Thread

  1. Re: [HACKERS] sorting big tables :(

    Michael Richards <miker@scifair.acadiau.ca> — 1998-05-20T00:02:38Z

    On Sun, 17 May 1998, Bruce Momjian wrote:
    
    > > > > I have a big table. 40M rows.
    > > > > On the disk, it's size is:
    > > > >  2,090,369,024 bytes. So 2 gigs. On a 9 gig drive I can't sort this table.
    > > > > How should one decide based on table size how much room is needed?
    > 
    > Tape sort is a standard Knuth sorting.  It basically sorts in pieces,
    > and merges.  If you don't do this, the accessing around gets very poor
    > as you page fault all over the file, and the cache becomes useless.
    Right.

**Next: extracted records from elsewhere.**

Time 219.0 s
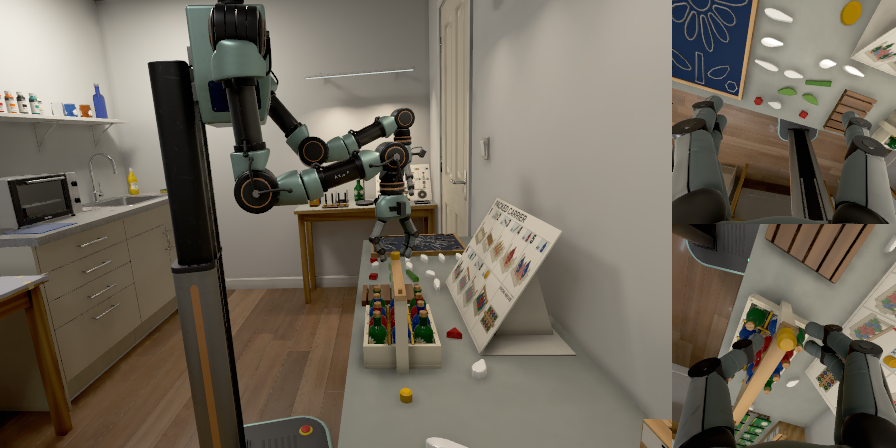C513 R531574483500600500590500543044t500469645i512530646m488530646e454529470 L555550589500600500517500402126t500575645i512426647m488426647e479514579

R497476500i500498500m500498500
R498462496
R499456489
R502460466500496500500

I wasn't reading the right chapter. Internal sorting is much
    different than external sorts. Internal suggests the use of a Quicksort
    algorithim.
    Marc and I discussed over lunch. If I did a select * into, would it not
    make more sense to sort the results into the resulting table rather than
    into pieces and then copy into a table? From my limited knowlege, I think
    this should save 8/7 N the space.
    In this issue, I think there must be a lot more overhead than necessary.
    The table consists of only
    int4, int4, int2
    I read 10 bytes / row of actual data here.
    Instead, 40M/2gigs is about
    50 bytes / record
    What is there other than oid (4? bytes)
    
    -Mike